First, our recursive feature elimination algorithm allows us to determine the most important and predictive features in each county. There were several features that we expected to be important when formulating our research question, such as population racial demographics, population education levels, unemployment rate, and socioeconomic factors such as the Gini coefficient and children in single parent households. However, we can also conclude that there are other significant factors that we would have been less likely to expect. In particular, it was not necessarily the numerical poverty rate that was most useful in predicting voting patterns, but rather the distribution of job categories within the county, such as the proportion of the population involved in numerous professions and industries, such as service, agriculture, transportation, construction, and fishing. In addition, population health was another group of very important but often overlooked features. This included information about obesity, diabetes, smoking, and low birthweight, to name a few. Finally, a county’s average precipitation and temperature throughout the 4 seasons were also incredibly important.

We believe that these less expected features can serve to provide a stronger and more socio-cultural look at a county’s economy, since the types of jobs available and the climate play a large role on the economy that can often be overlooked in other models and studies.

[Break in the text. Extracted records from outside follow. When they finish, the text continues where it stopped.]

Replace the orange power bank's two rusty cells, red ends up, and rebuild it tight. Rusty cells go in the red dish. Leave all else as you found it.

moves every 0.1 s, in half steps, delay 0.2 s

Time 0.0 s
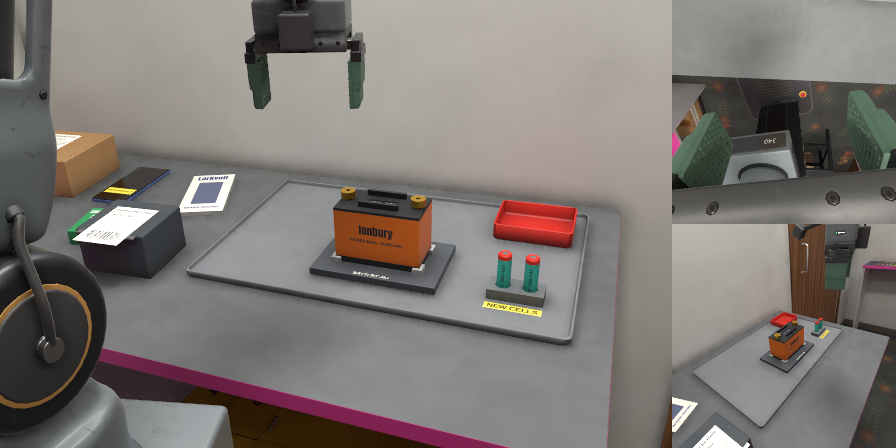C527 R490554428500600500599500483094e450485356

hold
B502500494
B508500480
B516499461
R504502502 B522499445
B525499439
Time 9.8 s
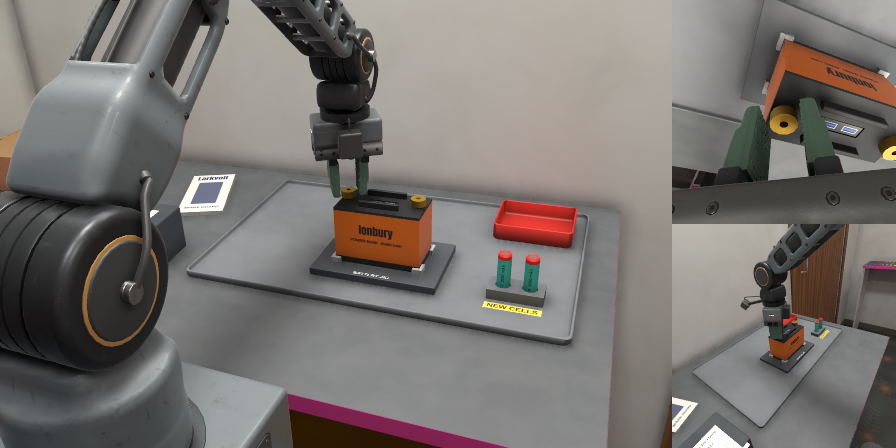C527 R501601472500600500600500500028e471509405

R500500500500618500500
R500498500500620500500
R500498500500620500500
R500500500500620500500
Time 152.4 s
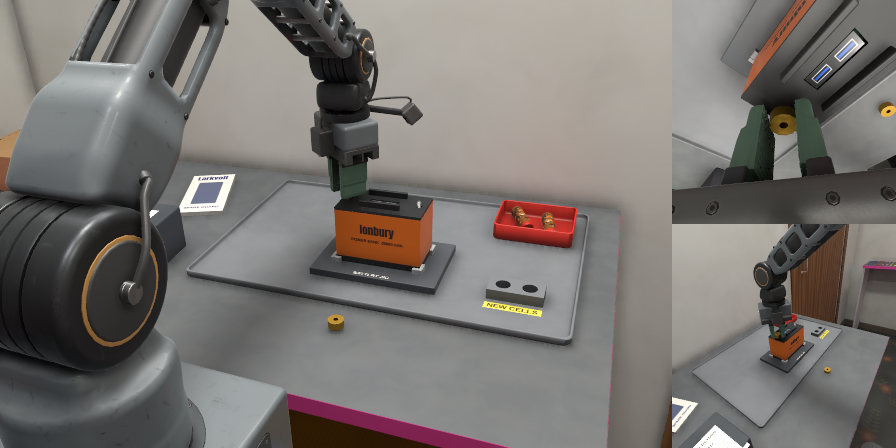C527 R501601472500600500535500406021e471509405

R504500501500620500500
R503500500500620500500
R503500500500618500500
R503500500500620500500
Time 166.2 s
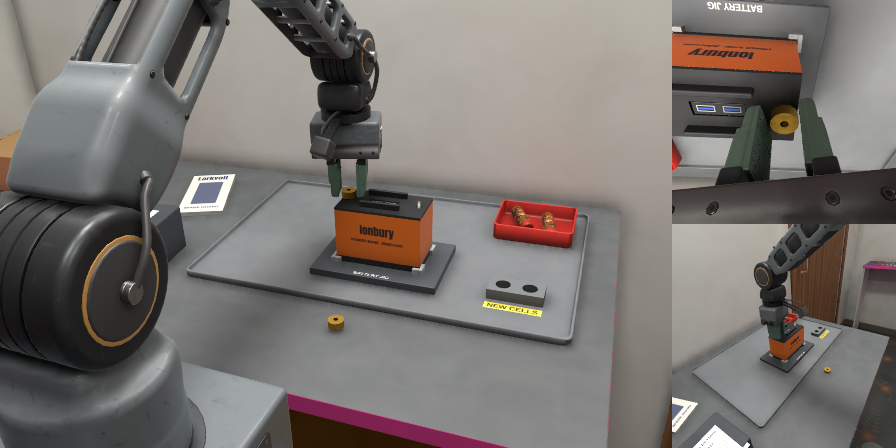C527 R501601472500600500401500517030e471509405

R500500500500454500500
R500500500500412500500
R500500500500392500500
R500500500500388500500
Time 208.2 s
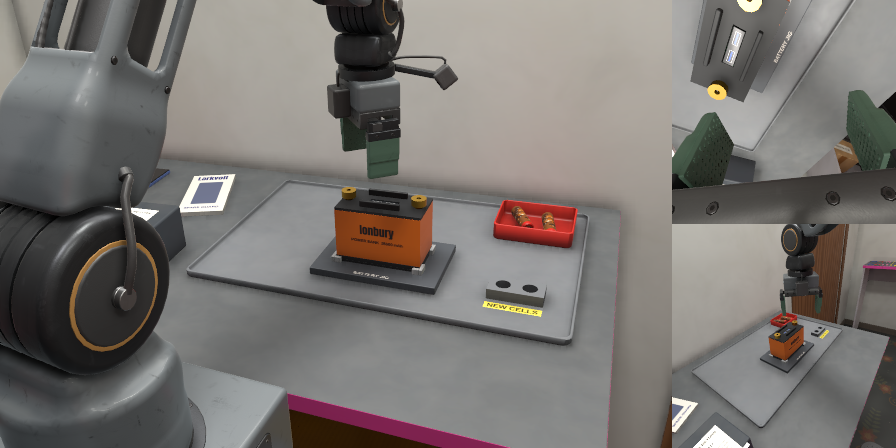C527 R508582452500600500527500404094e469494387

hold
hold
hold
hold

Given that our models all performed fairly well regardless of the regression methods they were built on, we conclude that our model, if applied to a more recent dataset with similar information about each US county, would be able to predict with relatively high accuracy the voting patterns of each county in this upcoming 2020 presidential election. This conclusion is based on our model performance, our measures to minimize overfitting, and our incorporation of often overlooked features. With all this in mind, we believe that our methods served our goal of answering our research question very well.

Potential Gaps

Notably, our feature selection using recursive feature elimination, while incredibly informative and critical to our conclusions, was somewhat of an arbitrary choice, especially since the way we arrived at 54 features was not particularly rigorous. Future work by either us or another investigator may choose to incorporate other feature selection methods instead or alongside ours.

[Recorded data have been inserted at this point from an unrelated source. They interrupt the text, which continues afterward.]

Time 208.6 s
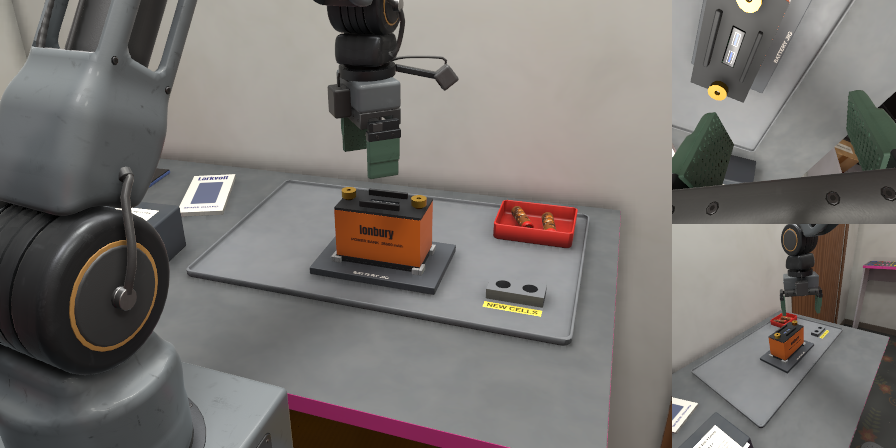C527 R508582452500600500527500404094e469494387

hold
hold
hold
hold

Also, with the emergence and chaos of the COVID-19 pandemic, several of the features that we concluded to be important are likely to undergo drastic changes from 2019 to 2020, such as unemployment rates and population health, which have already dramatically increased and decreased, respectively. This could pose a gap in our work in this project since the accuracy of our models when applied to a potential 2020 dataset could quite possibly be adversely affected. While 2019 data could be used as a substitute, another investigator could possibly consider training a model that takes 2020 into account as well, in order to predict the 2024 presidential election, since 2020 data may contain outliers.

Finally, presidential elections themselves only occur once every 4 years, which is a long time for things to change, and means that any model built to predict future elections would only really be able to be tested once every 4 years in the real world as well. One thing we could do differently, or another investigator may consider, is to try to apply these datasets to predict and find the best features to predict congressional elections in addition to presidential elections.

Legal, Policy, and Ethical Implications

If presidential candidates are aware of features that best predict that a county will vote for their party, it could lead to pandering and grand promises that may not necessarily be met, which would mean that models such as ours can lead to the legal and ethical concern of dishonesty in campaigning, for the purpose of getting into office. These kinds of issues could also apply if a candidate is up for reelection, since they can look at voting patterns and distributions in each county, and specifically tailor policies to be favorable to states or counties they or their party previously only lost by a small margin, in order to somewhat buy votes, which creates policy and ethical concerns as well.